Bir kuşluk vakti salkım söğütlerin, yaşlı çınarların, at kestanelerinin kuytulaştırdığı yemyeşil bir alanda Hüdhüd etrafını saran kuşlara ufukların genişliğini, alemin sanıldığından daha büyük olduğunu, bir yere bağlı kalıp orada ölümü beklemenin anlamsızlığını anlatmaktadır. Varlıklarını anlamlı kılma gayreti içerisinde kuşlar. Hüdhüd’le beraber uzun ve meşakkatli bir yolculuğa çıkmaya niyetlenirler. Hedefleri uzak, çok uzak bir diyarda. Kafdağı’nın ardında yaşayan ve padişahları olan Simurgu bulmaktır. Hüdhüd kuşları uyarır. Bu yolculuğa çıkmanın ana şartı âşık olmaktır. “Aşık kimdir?” sorusuna Hüdhüd “Âşık telef olmalıdır. Âşık kederini gizlemelidir. Âşık daima uyanık olmalıdır. Âşık sabırlı olmalıdır. Âşık gözü yaşlı, gönlü kırık olmalıdır. Âşık sinesi üryan, gönlü biryan olmalıdır. Âşık aklı ayaklar altına almalıdır. Âşık bedenini bir leş gibi sırtından atmalıdır. Âşık canını dişine takmalıdır. Âşık bütün sıfatlardan soyunmalıdır. Âşık, âşık olduğunu asla bilmemelidir.” diye cevap verir. Kuşların yüreğine Simurg’u bulmanın heyecanı düşer. Sevda yoluna cünun, yani birer çılgın olarak girer ve yollara koyulurlar…

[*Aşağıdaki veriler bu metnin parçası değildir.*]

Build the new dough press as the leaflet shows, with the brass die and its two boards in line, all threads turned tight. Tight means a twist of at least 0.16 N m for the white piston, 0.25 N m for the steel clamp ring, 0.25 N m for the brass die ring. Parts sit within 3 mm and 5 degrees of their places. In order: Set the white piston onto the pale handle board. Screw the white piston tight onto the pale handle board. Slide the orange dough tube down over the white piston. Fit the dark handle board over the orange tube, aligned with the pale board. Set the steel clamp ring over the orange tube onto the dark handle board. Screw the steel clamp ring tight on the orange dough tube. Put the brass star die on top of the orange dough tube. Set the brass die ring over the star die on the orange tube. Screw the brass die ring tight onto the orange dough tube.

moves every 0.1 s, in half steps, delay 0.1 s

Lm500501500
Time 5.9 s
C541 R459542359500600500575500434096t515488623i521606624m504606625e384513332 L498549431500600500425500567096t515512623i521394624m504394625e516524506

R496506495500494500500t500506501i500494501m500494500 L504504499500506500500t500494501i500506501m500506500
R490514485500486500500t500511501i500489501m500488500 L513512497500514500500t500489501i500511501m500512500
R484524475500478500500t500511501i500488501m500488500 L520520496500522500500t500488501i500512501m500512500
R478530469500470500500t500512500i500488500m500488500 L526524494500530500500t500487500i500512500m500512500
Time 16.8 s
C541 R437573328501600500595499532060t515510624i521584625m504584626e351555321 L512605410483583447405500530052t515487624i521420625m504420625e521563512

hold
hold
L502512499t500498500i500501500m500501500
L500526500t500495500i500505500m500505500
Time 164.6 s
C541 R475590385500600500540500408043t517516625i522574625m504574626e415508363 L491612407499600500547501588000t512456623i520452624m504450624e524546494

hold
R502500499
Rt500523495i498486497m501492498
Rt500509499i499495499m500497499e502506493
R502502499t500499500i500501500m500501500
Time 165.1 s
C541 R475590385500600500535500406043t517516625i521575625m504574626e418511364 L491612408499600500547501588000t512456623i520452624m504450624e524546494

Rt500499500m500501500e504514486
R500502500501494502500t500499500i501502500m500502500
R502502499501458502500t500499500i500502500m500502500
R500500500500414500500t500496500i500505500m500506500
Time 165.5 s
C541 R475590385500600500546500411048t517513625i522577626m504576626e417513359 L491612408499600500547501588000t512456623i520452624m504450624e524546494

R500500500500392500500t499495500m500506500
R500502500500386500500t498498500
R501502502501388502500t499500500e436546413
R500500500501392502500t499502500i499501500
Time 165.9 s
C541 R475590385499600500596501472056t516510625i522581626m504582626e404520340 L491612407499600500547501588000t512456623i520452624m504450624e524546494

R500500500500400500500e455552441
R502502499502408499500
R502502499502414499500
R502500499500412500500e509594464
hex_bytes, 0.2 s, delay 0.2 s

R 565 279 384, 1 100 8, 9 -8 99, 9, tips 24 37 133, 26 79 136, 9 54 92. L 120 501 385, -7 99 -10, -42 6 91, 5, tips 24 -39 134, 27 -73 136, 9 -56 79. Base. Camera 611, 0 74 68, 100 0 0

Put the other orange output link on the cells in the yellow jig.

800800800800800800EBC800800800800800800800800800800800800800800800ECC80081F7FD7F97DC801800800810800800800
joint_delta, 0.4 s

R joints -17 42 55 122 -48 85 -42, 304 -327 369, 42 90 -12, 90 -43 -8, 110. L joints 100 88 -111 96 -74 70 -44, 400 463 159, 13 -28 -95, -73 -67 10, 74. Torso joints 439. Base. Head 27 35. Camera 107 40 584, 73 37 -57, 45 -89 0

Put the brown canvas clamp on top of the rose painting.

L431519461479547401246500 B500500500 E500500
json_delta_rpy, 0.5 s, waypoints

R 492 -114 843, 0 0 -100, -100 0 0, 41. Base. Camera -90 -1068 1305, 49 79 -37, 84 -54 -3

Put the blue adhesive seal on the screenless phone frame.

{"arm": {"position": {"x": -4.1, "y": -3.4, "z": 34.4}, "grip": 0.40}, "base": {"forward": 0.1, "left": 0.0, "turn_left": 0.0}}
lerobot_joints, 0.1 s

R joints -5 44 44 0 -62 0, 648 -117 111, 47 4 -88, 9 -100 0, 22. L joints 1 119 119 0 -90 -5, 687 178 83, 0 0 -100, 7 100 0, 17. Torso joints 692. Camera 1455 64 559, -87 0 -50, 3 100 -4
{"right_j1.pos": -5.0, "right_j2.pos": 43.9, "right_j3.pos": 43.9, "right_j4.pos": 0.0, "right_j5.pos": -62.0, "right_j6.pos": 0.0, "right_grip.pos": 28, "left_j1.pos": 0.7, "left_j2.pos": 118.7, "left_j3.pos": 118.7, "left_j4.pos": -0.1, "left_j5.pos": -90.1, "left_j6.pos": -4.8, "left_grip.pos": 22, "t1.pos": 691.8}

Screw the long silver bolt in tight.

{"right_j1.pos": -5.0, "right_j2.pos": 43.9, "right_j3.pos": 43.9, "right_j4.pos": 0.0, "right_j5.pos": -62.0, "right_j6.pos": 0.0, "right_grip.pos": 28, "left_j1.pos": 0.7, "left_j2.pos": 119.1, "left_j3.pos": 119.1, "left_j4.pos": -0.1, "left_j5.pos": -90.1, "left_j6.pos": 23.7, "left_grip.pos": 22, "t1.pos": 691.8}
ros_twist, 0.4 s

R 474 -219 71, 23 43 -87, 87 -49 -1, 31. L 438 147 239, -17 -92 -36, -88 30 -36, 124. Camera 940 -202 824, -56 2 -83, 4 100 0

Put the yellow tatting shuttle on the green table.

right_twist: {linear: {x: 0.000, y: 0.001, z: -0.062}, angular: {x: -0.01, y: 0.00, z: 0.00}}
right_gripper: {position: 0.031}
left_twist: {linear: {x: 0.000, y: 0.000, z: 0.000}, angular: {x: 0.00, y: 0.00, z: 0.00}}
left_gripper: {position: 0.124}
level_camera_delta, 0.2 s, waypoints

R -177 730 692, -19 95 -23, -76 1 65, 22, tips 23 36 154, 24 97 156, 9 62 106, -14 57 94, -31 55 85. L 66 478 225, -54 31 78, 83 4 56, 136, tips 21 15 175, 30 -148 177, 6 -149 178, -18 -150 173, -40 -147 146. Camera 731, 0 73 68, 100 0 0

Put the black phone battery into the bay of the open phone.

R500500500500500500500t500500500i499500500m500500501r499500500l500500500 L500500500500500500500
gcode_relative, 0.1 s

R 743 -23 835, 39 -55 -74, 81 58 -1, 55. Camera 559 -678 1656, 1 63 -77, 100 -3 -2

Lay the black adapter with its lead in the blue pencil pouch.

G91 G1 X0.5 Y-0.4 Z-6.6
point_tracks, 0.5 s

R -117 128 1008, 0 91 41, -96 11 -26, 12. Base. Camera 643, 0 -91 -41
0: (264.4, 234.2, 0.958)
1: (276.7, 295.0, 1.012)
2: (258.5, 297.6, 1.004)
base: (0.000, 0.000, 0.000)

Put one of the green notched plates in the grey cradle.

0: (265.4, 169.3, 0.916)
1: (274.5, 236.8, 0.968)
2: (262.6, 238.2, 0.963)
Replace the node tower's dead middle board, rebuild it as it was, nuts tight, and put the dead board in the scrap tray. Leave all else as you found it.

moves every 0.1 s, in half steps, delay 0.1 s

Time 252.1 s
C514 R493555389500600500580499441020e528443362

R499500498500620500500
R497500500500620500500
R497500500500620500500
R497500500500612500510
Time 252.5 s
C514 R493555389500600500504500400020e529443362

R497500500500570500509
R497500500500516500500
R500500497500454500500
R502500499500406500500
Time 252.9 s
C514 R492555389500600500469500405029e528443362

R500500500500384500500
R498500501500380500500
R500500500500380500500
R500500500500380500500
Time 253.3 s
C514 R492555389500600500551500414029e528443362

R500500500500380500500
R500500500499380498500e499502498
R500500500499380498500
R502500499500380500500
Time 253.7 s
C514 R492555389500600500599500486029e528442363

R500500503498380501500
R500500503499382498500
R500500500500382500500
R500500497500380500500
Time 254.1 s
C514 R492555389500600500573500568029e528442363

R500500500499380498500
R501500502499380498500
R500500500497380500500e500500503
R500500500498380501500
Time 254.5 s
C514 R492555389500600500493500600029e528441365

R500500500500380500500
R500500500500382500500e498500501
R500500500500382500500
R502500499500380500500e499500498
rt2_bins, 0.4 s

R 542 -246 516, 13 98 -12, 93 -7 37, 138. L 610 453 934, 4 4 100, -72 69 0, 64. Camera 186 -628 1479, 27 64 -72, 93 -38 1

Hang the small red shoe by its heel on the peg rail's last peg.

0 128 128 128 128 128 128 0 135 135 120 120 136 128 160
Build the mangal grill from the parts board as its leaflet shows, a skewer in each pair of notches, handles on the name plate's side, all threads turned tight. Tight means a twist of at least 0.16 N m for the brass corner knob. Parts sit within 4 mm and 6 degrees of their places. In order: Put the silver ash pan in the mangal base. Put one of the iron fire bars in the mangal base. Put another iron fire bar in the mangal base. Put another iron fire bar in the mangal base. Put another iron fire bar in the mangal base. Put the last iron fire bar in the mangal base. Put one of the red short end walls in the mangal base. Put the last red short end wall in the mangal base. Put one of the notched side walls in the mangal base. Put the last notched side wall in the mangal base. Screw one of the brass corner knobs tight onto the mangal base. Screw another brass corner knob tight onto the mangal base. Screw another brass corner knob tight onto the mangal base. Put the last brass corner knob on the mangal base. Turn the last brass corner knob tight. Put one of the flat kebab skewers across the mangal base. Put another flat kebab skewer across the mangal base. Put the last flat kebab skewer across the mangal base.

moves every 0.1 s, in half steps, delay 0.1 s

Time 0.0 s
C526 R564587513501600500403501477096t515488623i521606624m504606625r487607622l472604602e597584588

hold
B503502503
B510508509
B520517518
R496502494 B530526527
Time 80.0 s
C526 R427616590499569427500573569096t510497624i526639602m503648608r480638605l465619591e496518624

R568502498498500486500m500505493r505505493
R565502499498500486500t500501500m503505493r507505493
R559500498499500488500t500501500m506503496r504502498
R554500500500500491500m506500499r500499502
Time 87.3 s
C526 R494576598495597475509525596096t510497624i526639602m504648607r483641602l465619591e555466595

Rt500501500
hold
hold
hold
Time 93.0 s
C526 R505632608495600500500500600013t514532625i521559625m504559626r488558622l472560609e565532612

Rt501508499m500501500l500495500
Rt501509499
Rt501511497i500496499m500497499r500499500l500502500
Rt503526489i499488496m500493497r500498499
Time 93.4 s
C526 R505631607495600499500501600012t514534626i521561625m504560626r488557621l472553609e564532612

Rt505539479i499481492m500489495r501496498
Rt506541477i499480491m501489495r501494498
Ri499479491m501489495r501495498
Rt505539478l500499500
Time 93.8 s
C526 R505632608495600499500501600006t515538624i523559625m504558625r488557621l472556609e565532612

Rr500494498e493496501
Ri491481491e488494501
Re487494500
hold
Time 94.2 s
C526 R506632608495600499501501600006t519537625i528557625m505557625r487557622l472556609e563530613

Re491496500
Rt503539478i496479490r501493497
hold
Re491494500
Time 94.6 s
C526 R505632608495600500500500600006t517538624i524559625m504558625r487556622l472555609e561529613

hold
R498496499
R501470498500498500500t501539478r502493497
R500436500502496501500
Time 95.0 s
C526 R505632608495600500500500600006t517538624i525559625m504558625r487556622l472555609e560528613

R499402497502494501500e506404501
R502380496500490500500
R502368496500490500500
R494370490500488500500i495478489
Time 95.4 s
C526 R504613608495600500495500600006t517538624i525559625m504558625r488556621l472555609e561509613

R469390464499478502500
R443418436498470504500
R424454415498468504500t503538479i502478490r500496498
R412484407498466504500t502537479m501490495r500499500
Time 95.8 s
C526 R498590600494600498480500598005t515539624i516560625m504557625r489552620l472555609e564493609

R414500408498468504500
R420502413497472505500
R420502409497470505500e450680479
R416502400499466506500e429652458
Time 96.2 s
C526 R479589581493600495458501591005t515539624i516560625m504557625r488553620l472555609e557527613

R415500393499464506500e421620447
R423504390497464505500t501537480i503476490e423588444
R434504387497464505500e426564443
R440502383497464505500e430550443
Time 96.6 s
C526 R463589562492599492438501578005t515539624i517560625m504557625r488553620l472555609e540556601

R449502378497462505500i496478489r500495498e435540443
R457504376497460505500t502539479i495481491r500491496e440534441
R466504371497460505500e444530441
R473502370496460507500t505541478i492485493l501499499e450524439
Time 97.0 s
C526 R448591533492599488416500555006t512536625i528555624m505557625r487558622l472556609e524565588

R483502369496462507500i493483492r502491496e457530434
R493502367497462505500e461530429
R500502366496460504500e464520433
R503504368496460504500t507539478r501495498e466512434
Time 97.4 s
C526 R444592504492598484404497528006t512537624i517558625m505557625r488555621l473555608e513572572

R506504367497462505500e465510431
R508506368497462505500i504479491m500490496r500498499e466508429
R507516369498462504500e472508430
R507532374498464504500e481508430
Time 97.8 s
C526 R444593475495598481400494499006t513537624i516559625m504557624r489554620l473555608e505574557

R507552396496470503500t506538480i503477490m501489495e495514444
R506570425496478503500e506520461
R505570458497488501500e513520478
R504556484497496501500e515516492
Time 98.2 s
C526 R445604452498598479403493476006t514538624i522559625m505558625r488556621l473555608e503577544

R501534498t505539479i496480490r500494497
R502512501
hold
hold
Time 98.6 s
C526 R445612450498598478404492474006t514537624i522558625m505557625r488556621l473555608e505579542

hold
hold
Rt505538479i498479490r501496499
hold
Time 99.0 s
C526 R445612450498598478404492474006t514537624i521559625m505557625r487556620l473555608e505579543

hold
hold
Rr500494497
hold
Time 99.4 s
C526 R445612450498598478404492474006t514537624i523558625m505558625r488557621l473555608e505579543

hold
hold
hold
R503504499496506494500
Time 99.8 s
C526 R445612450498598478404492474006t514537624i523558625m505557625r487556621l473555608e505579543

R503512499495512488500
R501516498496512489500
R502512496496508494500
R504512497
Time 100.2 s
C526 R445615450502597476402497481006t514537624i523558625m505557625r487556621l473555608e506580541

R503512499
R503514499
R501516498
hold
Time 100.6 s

Simurg mitolojik bir öykü. Zümrüdüanka olarak Türk tarih ve kültürüne mal olmuş, halk masallarına bile nüfus etmiştir. Yolcular’da anlatılan Simurg da bu mitoloji kahramanından başkası değil. Fakat Ali Fuat’ın kurgusu bu klasik öyküye yepyeni bir boyut kazandırıyor. Yolcular bize, yaşadığımız zamana ait olay ve insanları bu tarihi, kültürel, mitolojik kalıplar içerisine oturtarak değerlendirme imkanı veriyor.
Kimler Hüdhüd ve arkadaşları? Bir ideal uğruna yerini yurdunu terk eden, dünyanın dört bir tarafına ışık saçmak için dağılan, hatta dünyada gidecek yer, ideallerini ulaştıracak gönül kalmasa Ay’a merdiven dayayacak hizmet ve fütüvvet erleri. Aba Eyyüb el-Ensari’yi İstanbul’a, Mevlana’yı Konya’ya getiren davanın müdavimleri. Ve öykünün sonu:
Hedeflerine, yani Kafdağı’na vardıklarında Hüdhüd ve yollarda dökülmeden kalan otuz kuş Simurg’un ta kendisi oluverirler. İhlas ve samimiyet derinlikli her gidişte vasıta ve gayenin birleşmesi. Aşığın maşukta yitip gitmesi gibi...
1963 yılında Urfa’da doğdu. ODTÜ, Jawaharlal Nehru Üniversitesi (Hindistan), Wisconsin University (ABD) ve Fatih Üniversitesi gibi önemli kurumlarda akademik hayatını devam ettiren Prof. Dr. Ali Fuat Bilkan; halen TOBB Ekonomi ve Teknoloji Üniversitesinde Fen Edebiyat Fakültesi’nde akademik hayatına devam etmektedir. Son beş yılda dokuz kitap, yabancı ve yerli hakemli dergilerde 11 makale yayınlamış, onlarca seminerde bildiri sunmuş, yine birçok projede Türk dili ve kültürünün yurtiçi ve yurtdışında tanıtımı için çalışmalar yapmıştır. Yayınlanmış eserleri: Berceste, Harp Mecmuası, Nabi Hayatı Sanatı Eserleri, Nabi Hikmet Şair Tarih, Osmanlı Şiirine Modern Yaklaşımlar, Sultan Şairler, Sebk- i Hindi ve Türk Edebiyatında Hint Tarzı, Şeyhülislam Şairler, Türk Edebiyatında Mu′amma, XVII.Yüzyılda Osmanlı Düşünce Hayatı, Yolcular.